You probably know that all Drupal core patches and commits get tested using the simpletest testing system, but you may not know how. Essentially, every time a patch is posted and placed in the "Needs Review" status on Drupal.org, and every time a commit is made, the information is sent off to qa.drupal.org, which then farms it out to testing working machines we call testbots.
Well, the testbots are quite compute-intensive, and although we tried for years we never really got enough decent, manageable machines from community contributions. Partly this is because the machines are really compute-intensive, and partly it's because they can be pretty tweaky and not everybody wants to learn how to manage them and deal with their occasional fits. Many community members had donated time on their machines, but in recent months we'd been using Amazon EC2 instances for the bulk of our testbots, and the bill to the Drupal Association was more than we'd like to pay, more than $500 many months.
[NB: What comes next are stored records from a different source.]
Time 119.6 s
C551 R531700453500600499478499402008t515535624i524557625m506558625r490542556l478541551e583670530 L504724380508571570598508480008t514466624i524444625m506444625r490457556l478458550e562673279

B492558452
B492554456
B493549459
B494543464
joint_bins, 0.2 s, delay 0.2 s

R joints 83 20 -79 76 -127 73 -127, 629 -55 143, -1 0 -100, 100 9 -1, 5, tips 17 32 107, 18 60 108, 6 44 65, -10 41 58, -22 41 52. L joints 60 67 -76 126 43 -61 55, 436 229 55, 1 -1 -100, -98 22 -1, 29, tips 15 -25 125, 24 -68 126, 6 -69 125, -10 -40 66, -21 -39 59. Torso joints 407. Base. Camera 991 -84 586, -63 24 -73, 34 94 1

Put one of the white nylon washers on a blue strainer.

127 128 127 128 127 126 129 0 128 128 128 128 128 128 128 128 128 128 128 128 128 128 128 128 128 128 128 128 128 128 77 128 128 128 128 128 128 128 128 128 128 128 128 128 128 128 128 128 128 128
Enter the OSUOSL Supercell. You may not know the OSUOSL (Oregon State University Open Source Lab) but they're the folks that handle all the hardware side of the Drupal.org infrastructure. As yet another of their great services to the open source communities they serve, the Supercell is a cluster of physical machines turned into a virtualization environment for projects like ours. So instead of either scrounging around for spare machines from the community or paying Amazon for super-high-powered EC2 instances, we now have 3 full-time testbots (plus one for testing PIFR code and deployment) running in the Supercell. (You can see their status and what they're working on any time at http://qa.drupal.org.) It's been reliable and it's so nice to have these very appropriate testing machines there.
As they roll out the Supercell, there will probably be other opportunities to use these, for both Drupal and other communities. They're behind a firewall, which requires proxying to get to them, so they're not appropriate for any service that needs to be directly internet-reachable. However, they're absolutely wonderful for services like the testbots (which call home for their tests), or for build machines, etc.
Thanks so much to Jeff Sheltren, Lance Albertson, and the rest of the crew at OSUOSL for making this possible. It's a huge win for the Drupal community.